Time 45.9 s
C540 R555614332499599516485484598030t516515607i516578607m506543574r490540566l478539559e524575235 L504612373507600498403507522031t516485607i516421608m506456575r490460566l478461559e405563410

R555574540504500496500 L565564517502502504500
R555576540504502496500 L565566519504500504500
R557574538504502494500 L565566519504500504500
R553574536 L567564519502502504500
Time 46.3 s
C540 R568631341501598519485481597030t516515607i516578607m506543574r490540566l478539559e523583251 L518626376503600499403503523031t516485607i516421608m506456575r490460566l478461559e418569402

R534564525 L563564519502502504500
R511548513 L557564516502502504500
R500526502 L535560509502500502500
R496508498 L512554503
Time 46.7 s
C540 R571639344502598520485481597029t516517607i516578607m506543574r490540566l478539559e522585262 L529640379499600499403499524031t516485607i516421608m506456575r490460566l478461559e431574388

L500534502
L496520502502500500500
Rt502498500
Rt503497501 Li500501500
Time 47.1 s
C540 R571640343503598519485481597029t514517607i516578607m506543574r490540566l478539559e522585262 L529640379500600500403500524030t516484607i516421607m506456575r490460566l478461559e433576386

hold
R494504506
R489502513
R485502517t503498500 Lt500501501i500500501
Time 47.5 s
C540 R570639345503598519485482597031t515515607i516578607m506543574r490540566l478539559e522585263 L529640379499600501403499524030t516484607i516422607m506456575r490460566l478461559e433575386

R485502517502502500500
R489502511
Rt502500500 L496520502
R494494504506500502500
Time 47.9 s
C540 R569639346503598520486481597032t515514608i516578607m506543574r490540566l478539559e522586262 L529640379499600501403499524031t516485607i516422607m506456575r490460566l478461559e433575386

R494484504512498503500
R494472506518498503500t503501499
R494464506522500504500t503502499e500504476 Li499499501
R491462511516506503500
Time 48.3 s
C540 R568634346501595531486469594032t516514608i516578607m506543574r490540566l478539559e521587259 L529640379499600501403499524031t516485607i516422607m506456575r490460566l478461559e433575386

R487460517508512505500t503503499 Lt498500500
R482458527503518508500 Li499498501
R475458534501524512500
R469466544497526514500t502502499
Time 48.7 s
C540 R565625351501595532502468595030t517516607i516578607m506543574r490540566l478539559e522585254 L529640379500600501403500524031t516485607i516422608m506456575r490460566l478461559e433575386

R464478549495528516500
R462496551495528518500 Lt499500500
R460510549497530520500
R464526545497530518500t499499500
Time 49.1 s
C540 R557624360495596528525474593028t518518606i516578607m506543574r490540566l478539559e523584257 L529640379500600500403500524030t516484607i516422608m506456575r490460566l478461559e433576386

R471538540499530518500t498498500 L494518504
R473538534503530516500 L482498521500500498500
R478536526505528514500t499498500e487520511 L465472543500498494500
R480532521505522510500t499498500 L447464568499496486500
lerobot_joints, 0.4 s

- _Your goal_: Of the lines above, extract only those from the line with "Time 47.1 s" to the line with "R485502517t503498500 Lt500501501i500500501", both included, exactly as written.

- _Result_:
Time 47.1 s
C540 R571640343503598519485481597029t514517607i516578607m506543574r490540566l478539559e522585262 L529640379500600500403500524030t516484607i516421607m506456575r490460566l478461559e433576386

hold
R494504506
R489502513
R485502517t503498500 Lt500501501i500500501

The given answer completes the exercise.